In der Rue du Grand-Cours feierte man zur selben Stunde ebenfalls eine Verlobung. Der junge, ehrgeizige Beamte Herr von Villefort, wollte die vornehme Renée Saint-Meran heiraten. Diese Hochzeit geschah nicht nur aus Liebe. Er versuchte sich dadurch von einem geerbten Makel zu befreien. Sein Vater war nämlich Girondist gewesen. Die Girondisten waren eine Vereinigung, die zu Beginn der Französischen Revolution für den Sturz des damaligen Königs Ludwig den XVI. gesorgt hatten. Durch die Französische Revolution wurde Frankreich von der Monarchie zur Republik. Erst mit Napoleon setzte sich wieder ein Monarch an die Spitze. Unter dem jetzigen König Ludwig XVIII. konnte dieses Erbe Herrn von Villefort schaden.
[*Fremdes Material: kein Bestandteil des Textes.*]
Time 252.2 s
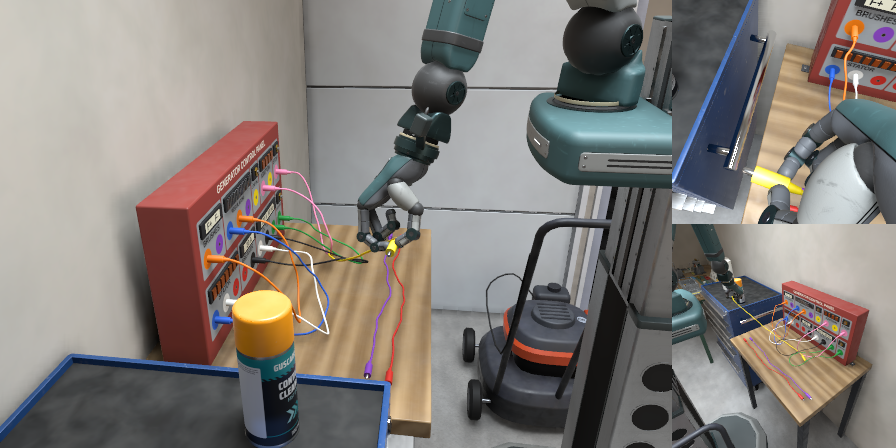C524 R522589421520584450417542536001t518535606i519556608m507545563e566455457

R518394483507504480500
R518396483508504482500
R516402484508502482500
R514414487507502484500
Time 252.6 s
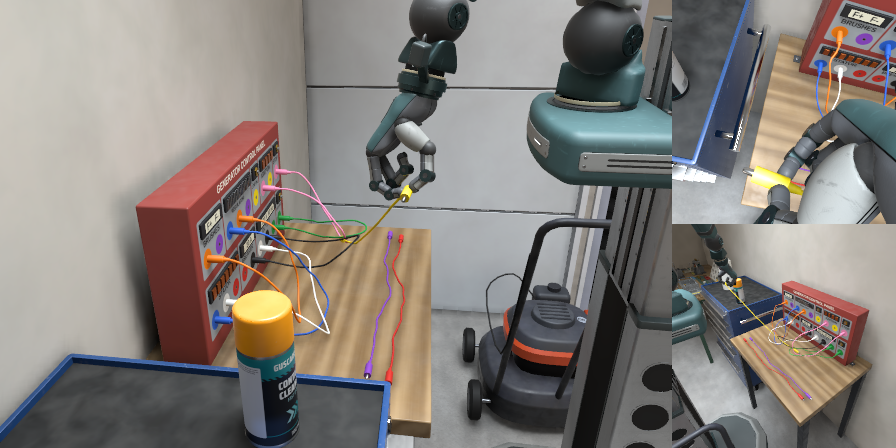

Ein Kammerdiener trat ein, und flüstere dem Staatsanwalt einige Worte ins Ohr. Herr von Villefort lächelte seine Verlobte entschuldigend an und stand auf. Renée schaute ihn liebevoll an. Mit seinen blauen Augen und seinem schwarzen Backenbart, war er ein gut aussehender junger Mann. "Was ist der Anlass für die Störung?", fragte das Mädchen.

"Hier ist ein anonyme Anzeige", Villefort las den Brief den Danglars geschrieben hatte vor.

"Aber dieser Brief ist doch an den Ersten Staatsanwalt adressiert und nicht an Sie", bemerkte die schöne Renée.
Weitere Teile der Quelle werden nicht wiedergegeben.